HDFS is the file system. On top of that a framework for executing distributed fault-tolerant algorithms. Hive & Pig are the SQL languages. Sqooop is the package for moving data and Dr Dewitt says it’s awful and he’s going to tell us why.

HDFS was based on a google file system. It supports 1000s of nodes and it assumes hardware failure. It’s aimed at small numbers of large files. Write once, read multiple times. The limitations on it are caused by the replication of the files which makes querying the information from a datawarehouse more difficult. He covers all the types of nodes that manage HDFS.

MapReduce is used as a framework for accessing the data. It splits the big problem into several small problems. It puts the work out into the nodes. That’s Map, Then the partial results from all the nodes is combined back together through Reduce. MapReduce uses a master, JobTracker and slaves, multiple TaskTrackers.

Hive, a datawarehouse solution for Hadoop. Supports SQL-like queries.It has somewhat performant queries. By somewhat he says that the PDW is 10 times faster.
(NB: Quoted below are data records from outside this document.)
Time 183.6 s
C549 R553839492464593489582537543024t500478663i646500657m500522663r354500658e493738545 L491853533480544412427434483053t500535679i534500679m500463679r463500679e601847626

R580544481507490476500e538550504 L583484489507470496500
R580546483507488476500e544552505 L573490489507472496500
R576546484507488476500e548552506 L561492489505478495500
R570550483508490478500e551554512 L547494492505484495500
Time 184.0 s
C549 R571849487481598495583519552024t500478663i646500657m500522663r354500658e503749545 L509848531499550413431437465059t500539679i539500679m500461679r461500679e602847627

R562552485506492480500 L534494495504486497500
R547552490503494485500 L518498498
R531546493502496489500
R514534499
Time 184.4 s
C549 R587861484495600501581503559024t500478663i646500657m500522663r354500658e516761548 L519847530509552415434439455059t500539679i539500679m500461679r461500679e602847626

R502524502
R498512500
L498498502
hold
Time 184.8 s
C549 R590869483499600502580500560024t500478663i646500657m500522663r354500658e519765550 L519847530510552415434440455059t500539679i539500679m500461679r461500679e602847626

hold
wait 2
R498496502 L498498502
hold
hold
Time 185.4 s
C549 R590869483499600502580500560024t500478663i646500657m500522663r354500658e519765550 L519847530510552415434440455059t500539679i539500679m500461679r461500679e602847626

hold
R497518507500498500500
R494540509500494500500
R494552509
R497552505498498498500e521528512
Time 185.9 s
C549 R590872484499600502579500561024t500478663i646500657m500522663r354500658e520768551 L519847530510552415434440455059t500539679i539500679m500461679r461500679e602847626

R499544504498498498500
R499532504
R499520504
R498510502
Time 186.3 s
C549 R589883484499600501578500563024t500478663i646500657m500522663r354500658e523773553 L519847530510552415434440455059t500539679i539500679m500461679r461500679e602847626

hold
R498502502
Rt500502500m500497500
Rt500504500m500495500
Sqoop is the library and framework for moving data between HDFS and a relational DBMS. It seriealizes access to hadoop. That’s the purpose of PolyBase to get parallel execution access all the Hadoop hdfs. Sqoop breaks up a query through Map process. Then Sqooop runs two queries a count, and then reworks the query into a pretty scary query including an ORDER BY statement. This causes multiple scans against the tables.

Dr. Dewitt talks through the choices for figuring out how to put together the two data sets, structured and unstructured. The approach taken by Polybase is to work directly into HDFS, ignoring where the nodes are stored. Because it’s all going through their own code, they’re also setting up to text and other data streams.

They’re parallelizing access to HDFS and supporting multiple file types. Further, putting “structure” on “unstructured data”

By the way, I’m trying to capture some of this information, but I have to pay attention. This is great stuff.

How the DMS,the stuff used by Microsoft to manage the jump between HDFS and SQL Server is just flat out complicated. But the goal was to address the issues above and it does it.

He’s showing the direction that they’re heading in. You can create nodes and objects within the nodes through sql-like syntax. Same thing with the queries. They’ll be using the PDW optimizer. Phase 2 modifies the methods used.

I’m frankly having a little trouble keeping up.

It’s pretty clear that the PDW in combination with the HDFS allows for throwing lots and lots of machines at the problem. If I was in the situation of needing to collect & process seriously huge data, I’d be checking this out. The concepts are to use MapReduce directly, but without requiring the user to do that work, but instead using TSQL. It’s seriously slick.

By the way, this is also making yesterday’s keynote more exciting. That did get a bad rap yesterday, but I’m convinced it was a great presentation spoiled by some weak presentation skills.

All the work in Phase 1 is done on PDW. Phase 2 moves the work, optionally, to HDFS directly, but still allows for that to be through a query.

Dr. Dewitt’s explanation of how the queries are moved in and out of PDW and HDFS are almost understandable, not because he[s not explaining it well, but because I’m not understanding it well. But seeing how the structures are logically handling the information does make me more comfortable with what’s going on over there in HDFS.

I’m starting to wonder if I’m making buggy whips and this is an automobile driving by. The problem is, how on earth do you get your hands on PDW to start learning this?